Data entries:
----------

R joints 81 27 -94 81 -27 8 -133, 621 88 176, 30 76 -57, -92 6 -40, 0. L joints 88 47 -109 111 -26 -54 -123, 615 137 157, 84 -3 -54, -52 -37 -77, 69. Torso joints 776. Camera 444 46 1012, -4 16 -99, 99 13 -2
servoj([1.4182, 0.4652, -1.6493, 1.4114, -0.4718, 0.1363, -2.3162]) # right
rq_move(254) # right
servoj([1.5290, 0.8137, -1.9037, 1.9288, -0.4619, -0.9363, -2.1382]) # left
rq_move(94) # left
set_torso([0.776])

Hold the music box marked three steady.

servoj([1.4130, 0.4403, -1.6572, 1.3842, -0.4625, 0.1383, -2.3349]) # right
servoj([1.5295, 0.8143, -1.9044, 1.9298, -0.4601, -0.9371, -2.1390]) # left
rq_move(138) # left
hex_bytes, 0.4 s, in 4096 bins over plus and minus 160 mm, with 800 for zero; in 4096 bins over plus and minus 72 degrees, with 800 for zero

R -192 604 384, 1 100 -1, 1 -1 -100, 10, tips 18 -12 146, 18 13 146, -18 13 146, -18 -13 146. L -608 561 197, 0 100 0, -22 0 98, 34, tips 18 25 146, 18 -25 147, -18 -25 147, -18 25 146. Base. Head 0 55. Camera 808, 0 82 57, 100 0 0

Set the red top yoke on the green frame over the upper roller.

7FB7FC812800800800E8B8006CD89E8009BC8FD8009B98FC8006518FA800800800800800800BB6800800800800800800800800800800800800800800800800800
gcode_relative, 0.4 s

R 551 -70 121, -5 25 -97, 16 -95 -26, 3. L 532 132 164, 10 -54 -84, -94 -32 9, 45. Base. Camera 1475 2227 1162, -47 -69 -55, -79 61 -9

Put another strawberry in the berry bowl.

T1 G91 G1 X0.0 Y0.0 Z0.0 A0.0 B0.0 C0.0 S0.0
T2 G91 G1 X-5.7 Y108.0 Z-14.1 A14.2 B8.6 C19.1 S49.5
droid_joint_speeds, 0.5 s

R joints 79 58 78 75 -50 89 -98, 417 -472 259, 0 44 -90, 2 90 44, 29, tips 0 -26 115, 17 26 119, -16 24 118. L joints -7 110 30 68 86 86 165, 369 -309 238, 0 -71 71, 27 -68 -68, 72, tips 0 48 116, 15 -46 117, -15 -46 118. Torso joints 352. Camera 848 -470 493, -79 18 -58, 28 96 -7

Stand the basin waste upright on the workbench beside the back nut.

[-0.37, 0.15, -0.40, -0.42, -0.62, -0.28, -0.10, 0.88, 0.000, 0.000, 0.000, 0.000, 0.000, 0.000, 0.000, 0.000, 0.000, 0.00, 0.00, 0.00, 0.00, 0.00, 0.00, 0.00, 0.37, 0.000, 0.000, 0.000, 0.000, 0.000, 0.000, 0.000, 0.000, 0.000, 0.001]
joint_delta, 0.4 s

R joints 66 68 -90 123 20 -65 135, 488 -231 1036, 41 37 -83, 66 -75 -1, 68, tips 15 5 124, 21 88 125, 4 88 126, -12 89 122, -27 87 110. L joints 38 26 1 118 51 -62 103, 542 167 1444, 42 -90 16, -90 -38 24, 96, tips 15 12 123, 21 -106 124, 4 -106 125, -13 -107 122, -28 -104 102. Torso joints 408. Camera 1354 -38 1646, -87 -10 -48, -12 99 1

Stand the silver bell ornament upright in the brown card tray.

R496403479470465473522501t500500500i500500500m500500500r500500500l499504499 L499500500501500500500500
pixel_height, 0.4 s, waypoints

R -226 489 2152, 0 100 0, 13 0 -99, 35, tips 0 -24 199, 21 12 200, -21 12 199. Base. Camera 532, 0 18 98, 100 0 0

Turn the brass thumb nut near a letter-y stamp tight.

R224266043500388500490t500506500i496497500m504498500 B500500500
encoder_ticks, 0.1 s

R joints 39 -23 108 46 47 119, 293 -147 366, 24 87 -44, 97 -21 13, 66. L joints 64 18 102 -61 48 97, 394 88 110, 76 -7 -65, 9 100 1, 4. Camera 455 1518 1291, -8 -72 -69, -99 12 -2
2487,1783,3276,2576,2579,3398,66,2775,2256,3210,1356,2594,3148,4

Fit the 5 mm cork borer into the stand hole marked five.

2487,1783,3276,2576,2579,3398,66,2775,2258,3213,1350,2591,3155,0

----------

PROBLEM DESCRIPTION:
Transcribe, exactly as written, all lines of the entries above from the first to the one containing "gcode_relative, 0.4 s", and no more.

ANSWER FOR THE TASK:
R joints 81 27 -94 81 -27 8 -133, 621 88 176, 30 76 -57, -92 6 -40, 0. L joints 88 47 -109 111 -26 -54 -123, 615 137 157, 84 -3 -54, -52 -37 -77, 69. Torso joints 776. Camera 444 46 1012, -4 16 -99, 99 13 -2
servoj([1.4182, 0.4652, -1.6493, 1.4114, -0.4718, 0.1363, -2.3162]) # right
rq_move(254) # right
servoj([1.5290, 0.8137, -1.9037, 1.9288, -0.4619, -0.9363, -2.1382]) # left
rq_move(94) # left
set_torso([0.776])

Hold the music box marked three steady.

servoj([1.4130, 0.4403, -1.6572, 1.3842, -0.4625, 0.1383, -2.3349]) # right
servoj([1.5295, 0.8143, -1.9044, 1.9298, -0.4601, -0.9371, -2.1390]) # left
rq_move(138) # left
hex_bytes, 0.4 s, in 4096 bins over plus and minus 160 mm, with 800 for zero; in 4096 bins over plus and minus 72 degrees, with 800 for zero

R -192 604 384, 1 100 -1, 1 -1 -100, 10, tips 18 -12 146, 18 13 146, -18 13 146, -18 -13 146. L -608 561 197, 0 100 0, -22 0 98, 34, tips 18 25 146, 18 -25 147, -18 -25 147, -18 25 146. Base. Head 0 55. Camera 808, 0 82 57, 100 0 0

Set the red top yoke on the green frame over the upper roller.

7FB7FC812800800800E8B8006CD89E8009BC8FD8009B98FC8006518FA800800800800800800BB6800800800800800800800800800800800800800800800800800
gcode_relative, 0.4 s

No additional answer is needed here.